By: Tim Elmore
I spoke to a clinical psychologist recently, after an arduous day with clients. Helen is a counselor who sees families for therapy every day. She revealed a tool to me that was so simple I asked her to repeat it. She called it a “secret” because so few parents know it or apply it—but it’s within the reach of almost anyone. In fact, Helen told me if her clients practiced it, it would resolve most of the problems she addresses in her counseling.
Imagine if there was a simple act you could perform with your children that would result in:
- Better mental health
- Stronger physical health
- Higher self-esteem
- Less risky behavior
- Improved academic performance
- Increased communication skills
- Higher quality relationship between parent and child.
After looking at the research, I agree with Helen. So, what is the secret? Twenty years of research by Anne Fishel, a professor of psychology at Harvard University, has demonstrated the evidence for this secret. The secret is both simple and challenging: regular family meals.
Eating Food Together
Seriously? you might be asking yourself. Sitting down on a consistent basis and eating together achieves these results? You’d better believe it. Dr. Leonard Sax, family physician, psychologist, and author of The Collapse of Parenting, says, “Research shows having a family meal at home with no distractions is important. Every day. Not doing this indicates that time spent at home with parents is the least important priority.” When we eat together, it demonstrates that family is our highest priority. In fact, Anne Fishel at Harvard agrees with my friend Helen: “So many of the things I try to do in family therapy actually get accomplished by regular dinners.” Obviously, the food part is only a fraction of the equation. A winning combination suggests we must be intentional about the ingredients.
- Remove distractions. The meal should be a time to turn phones off or put them in a basket. The TV is off as well as all media intrusions or notifications. At our house, we tried to turn off everything except conversation. It was so different than our day.
- Be informal. Family meals should feel fun and lively. Even though parents should be proactive to plan them, they should be full of spontaneity. I often had a bad dad joke ready, and we’d laugh at funny things that occurred that day. It levels the playing field.

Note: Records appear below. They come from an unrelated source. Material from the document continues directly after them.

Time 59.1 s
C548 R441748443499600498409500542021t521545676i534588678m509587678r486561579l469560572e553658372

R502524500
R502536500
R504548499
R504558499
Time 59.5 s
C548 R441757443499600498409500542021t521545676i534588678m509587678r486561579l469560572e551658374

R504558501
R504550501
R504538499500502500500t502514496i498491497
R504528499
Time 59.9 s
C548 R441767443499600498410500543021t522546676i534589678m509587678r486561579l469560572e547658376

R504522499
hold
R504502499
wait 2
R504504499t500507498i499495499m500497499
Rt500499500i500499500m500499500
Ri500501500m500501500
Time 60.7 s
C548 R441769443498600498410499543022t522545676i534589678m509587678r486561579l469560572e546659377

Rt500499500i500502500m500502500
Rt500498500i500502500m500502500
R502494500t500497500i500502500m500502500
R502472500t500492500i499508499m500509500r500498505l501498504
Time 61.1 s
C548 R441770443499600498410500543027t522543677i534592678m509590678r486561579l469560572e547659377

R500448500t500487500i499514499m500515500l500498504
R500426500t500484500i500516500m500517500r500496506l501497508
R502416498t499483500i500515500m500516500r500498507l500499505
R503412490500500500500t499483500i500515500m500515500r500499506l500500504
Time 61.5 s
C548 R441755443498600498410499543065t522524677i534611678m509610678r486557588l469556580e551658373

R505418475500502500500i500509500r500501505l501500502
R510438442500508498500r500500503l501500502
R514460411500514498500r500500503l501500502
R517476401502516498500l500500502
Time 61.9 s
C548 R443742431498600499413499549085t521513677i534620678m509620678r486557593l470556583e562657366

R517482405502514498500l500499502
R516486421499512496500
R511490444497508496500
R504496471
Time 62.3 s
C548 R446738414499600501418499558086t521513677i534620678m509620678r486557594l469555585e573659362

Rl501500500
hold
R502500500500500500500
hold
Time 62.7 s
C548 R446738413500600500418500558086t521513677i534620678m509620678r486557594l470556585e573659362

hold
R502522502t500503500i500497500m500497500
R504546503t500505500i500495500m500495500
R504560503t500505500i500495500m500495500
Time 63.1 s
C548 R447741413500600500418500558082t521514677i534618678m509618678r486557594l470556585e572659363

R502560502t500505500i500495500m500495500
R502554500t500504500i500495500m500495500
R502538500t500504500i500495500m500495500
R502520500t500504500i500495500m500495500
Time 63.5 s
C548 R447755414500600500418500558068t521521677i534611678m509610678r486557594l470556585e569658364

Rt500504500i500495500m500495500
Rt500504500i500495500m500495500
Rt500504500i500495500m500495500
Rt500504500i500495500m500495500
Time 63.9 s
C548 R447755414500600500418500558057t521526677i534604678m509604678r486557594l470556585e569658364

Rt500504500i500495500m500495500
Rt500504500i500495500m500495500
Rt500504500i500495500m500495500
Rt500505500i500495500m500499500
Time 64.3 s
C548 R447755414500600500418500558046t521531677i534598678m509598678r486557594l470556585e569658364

- Tell stories. I found when I told a story, my kids were engaged, no matter their ages. Have one ready, but don’t over program your time. Stories paint images, engage kids, and don’t feel like a “canned talk.” Pictures beat lectures every day.
- Seek cooperation. If you have a child who doesn’t get into this, ask him or her to help you prepare the meal. One survey reveals that helping with dinner is correlated with good feelings in kids. “When they row the boat, they have less time to rock the boat.”
- Manage conflict. Conflict is inevitable in any family. Be firm on principles and values but never put a wall between relationships. Create hand signals to remind kids of rules. Insert humor to lighten the mood. Put on music to create the atmosphere you want.
- Process life. We always used mealtimes to debrief the day and learn from it. We’d talk about forgiveness, listening, managing emotions, resolving conflict, you name it. If a moment gets tense, remember even a short meal together is better than no meal at all.
While most agree with this, we often neglect it because we’ve jumped onto a hamster wheel, running to practices, rehearsals, games, recitals, and competitions. Rushing about together is not the same as pausing, eating, and interacting. We must avoid noise and clutter.
The dinner topics I most recall as my children grew up were planning vacations, celebrating each other (we had a special birthday plate), and discussing big news stories where our kids mostly overheard their mother and me process our views on those topics. (I’ve found kids are better at eavesdropping than listening to their parents.) We only allowed our kids one extracurricular activity per semester, so mealtimes remained sacred. Dinner time was actually when I first introduced our Habitudes® curriculum. We didn’t call it Habitudes® back then, but I taught a principle with an image. And that picture was always worth a thousand words. This helped our kids develop values, beliefs, and healthy worldviews as adults.
Thirty years ago, when my dad was in his 60s, he began saying something that I now appreciate. He’d say, “The problem with our country is we’ve stopped eating supper together.” My parents did this so well for me, and I attribute much of my success today to that habit. If it feels impossible for you, start with one meal a week and build from there. I’m sharing this secret with anyone who will listen. You won’t regret putting it to work for you.